Re: [ClusterLabs] Major problem with iSCSITarget resource on top of DRBD M/S resource.

2015-09-27 Thread Digimer
On 27/09/15 11:02 AM, Alex Crow wrote:
> 
> 
> On 27/09/15 15:54, Digimer wrote:
>> On 27/09/15 10:40 AM, Alex Crow wrote:
>>> Hi List,
>>>
>>> I'm trying to set up a failover iSCSI storage system for oVirt using a
>>> self-hosted engine. I've set up DRBD in Master-Slave for two iSCSI
>>> targets, one for the self-hosted engine and one for the VMs. I has this
>>> all working perfectly, then after trying to move the engine's LUN to the
>>> opposite host, all hell broke loose.

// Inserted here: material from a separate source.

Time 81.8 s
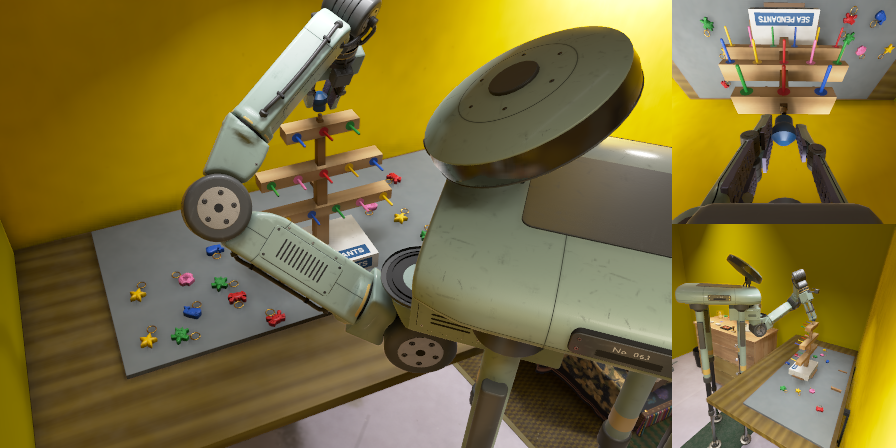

The VMS LUN is still fine, starts
>> I'm guessing no fencing?
> 
> Hi Digimer,
> 
> No, but I've tried turning off one machine and still no success as a
> single node :-(

You *must* have working fencing, anyway. So now strikes me as a
fantastic time to add it. Turning off the node alone doesn't help.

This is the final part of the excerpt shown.